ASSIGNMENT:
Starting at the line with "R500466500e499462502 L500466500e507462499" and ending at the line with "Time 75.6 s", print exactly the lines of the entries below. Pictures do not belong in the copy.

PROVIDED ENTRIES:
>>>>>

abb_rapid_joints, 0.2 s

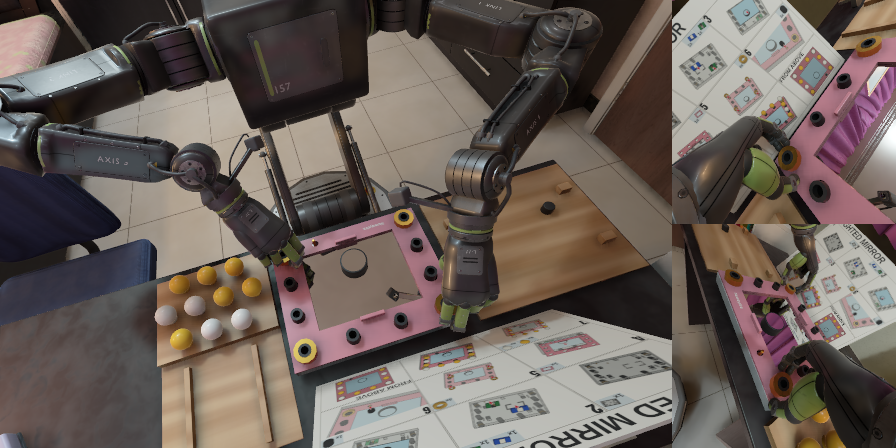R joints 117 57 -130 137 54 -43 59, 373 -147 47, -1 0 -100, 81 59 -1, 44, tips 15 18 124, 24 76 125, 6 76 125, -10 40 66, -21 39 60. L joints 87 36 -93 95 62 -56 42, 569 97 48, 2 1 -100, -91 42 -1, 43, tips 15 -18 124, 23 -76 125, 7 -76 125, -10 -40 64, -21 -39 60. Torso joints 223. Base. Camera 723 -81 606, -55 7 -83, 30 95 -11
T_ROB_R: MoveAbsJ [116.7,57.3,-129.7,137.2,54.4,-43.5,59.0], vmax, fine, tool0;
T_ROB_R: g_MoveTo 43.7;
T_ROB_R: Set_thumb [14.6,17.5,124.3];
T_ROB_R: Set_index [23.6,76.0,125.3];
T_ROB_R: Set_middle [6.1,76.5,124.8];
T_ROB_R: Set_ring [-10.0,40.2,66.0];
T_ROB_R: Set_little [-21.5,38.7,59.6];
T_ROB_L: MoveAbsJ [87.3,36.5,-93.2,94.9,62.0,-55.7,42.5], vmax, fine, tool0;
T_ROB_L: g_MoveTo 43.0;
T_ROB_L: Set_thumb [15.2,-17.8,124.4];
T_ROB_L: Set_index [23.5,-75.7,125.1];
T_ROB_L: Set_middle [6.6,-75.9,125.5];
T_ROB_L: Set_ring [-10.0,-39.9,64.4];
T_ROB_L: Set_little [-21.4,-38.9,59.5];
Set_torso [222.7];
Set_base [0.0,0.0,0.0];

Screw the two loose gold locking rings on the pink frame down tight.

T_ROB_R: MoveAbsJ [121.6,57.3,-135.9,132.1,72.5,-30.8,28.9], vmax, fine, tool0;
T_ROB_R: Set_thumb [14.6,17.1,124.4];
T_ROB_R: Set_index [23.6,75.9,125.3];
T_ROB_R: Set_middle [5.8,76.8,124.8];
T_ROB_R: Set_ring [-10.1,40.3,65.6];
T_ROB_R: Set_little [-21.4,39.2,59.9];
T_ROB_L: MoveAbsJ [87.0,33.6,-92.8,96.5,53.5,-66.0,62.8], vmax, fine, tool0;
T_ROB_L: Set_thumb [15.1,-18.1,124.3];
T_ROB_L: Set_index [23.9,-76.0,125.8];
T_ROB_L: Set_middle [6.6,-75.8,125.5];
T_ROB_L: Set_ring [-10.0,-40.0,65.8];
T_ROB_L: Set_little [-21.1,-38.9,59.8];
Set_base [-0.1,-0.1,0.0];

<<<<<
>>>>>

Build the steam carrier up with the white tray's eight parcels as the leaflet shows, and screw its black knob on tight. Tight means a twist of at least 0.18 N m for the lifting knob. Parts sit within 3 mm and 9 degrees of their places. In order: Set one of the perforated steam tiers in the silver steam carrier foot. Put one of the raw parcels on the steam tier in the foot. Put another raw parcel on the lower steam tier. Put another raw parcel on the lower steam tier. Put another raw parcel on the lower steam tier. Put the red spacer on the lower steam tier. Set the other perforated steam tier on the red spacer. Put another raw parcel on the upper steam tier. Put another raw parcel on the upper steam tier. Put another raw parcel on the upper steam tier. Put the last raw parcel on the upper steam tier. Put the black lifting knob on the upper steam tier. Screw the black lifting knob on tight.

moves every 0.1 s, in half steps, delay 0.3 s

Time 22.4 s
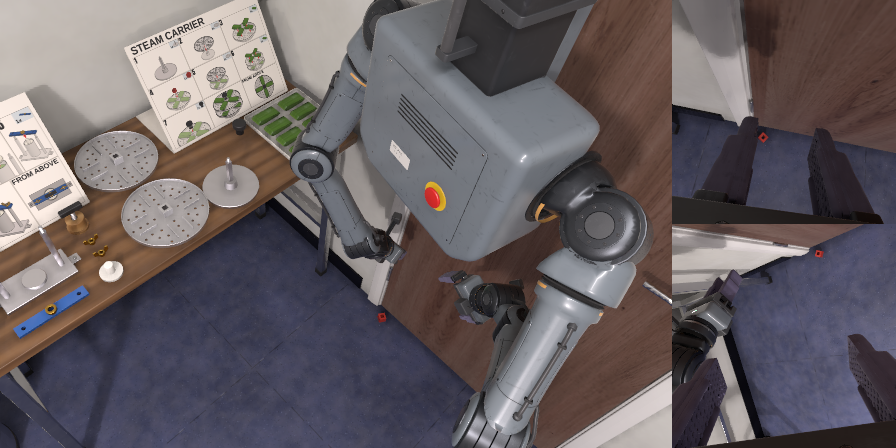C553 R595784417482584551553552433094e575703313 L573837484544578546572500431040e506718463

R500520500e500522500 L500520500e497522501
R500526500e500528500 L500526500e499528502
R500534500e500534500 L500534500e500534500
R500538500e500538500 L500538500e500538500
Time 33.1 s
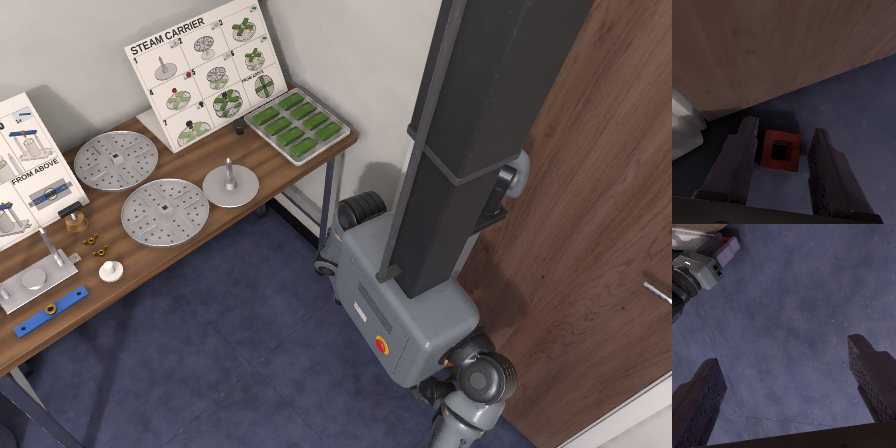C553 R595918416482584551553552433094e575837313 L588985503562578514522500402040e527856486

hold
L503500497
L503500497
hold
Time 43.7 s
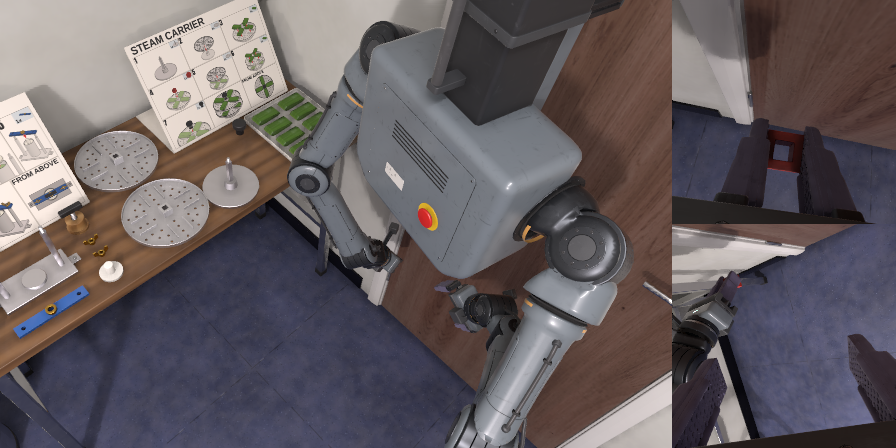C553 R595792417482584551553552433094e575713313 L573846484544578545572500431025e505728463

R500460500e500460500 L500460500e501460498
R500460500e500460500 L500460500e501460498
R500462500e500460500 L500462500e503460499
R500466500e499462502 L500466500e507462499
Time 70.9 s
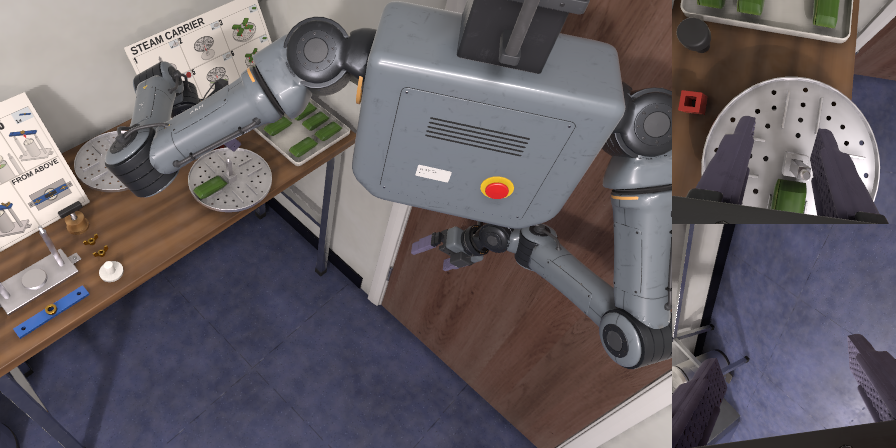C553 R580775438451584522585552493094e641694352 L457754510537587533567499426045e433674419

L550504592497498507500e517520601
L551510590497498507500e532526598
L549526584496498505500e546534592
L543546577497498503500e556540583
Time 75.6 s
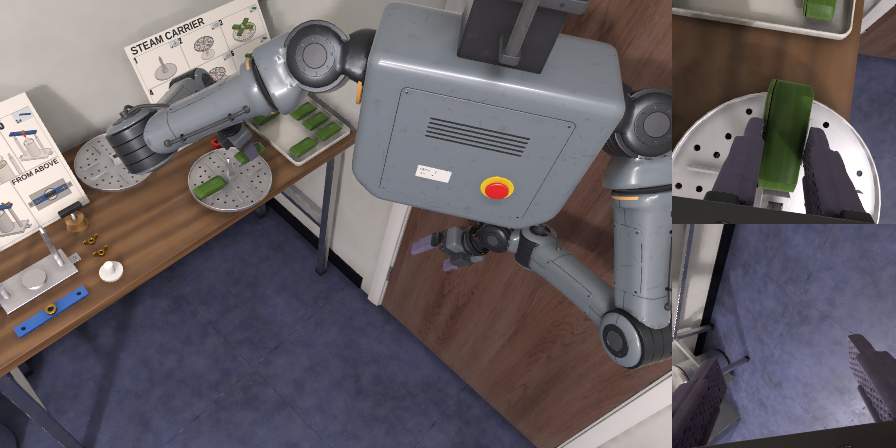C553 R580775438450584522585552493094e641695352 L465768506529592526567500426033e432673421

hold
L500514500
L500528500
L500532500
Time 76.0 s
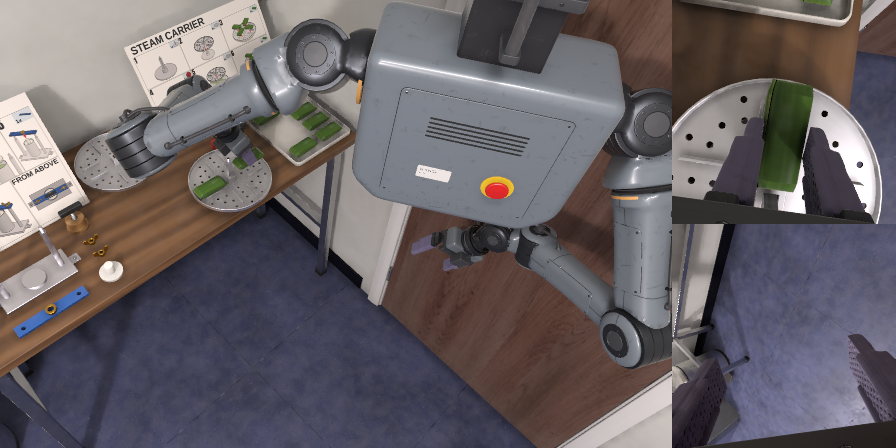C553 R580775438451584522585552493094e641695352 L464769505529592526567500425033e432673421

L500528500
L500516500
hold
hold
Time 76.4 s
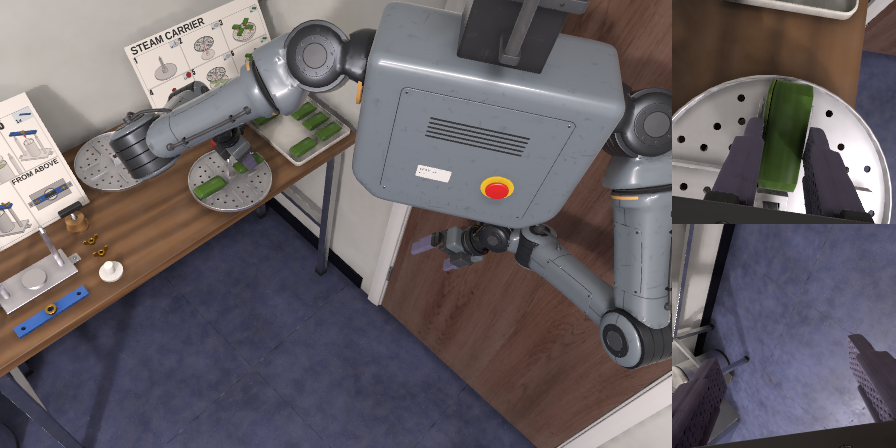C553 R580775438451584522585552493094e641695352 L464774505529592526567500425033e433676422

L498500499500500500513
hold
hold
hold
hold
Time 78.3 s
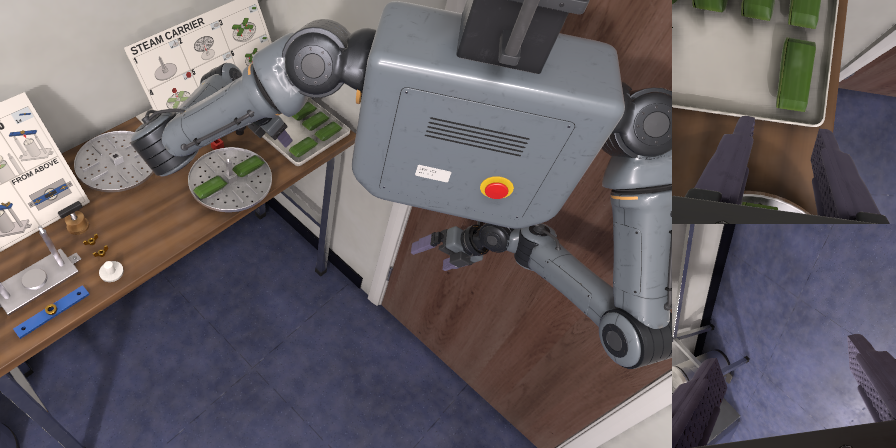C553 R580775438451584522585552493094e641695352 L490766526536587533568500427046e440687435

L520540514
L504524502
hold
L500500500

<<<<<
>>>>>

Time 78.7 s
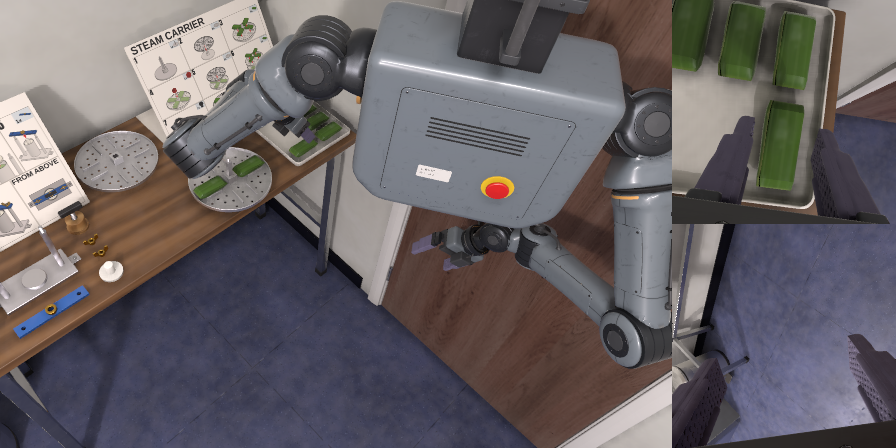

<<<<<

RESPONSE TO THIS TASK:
R500466500e499462502 L500466500e507462499
Time 70.9 s
C553 R580775438451584522585552493094e641694352 L457754510537587533567499426045e433674419

L550504592497498507500e517520601
L551510590497498507500e532526598
L549526584496498505500e546534592
L543546577497498503500e556540583
Time 75.6 s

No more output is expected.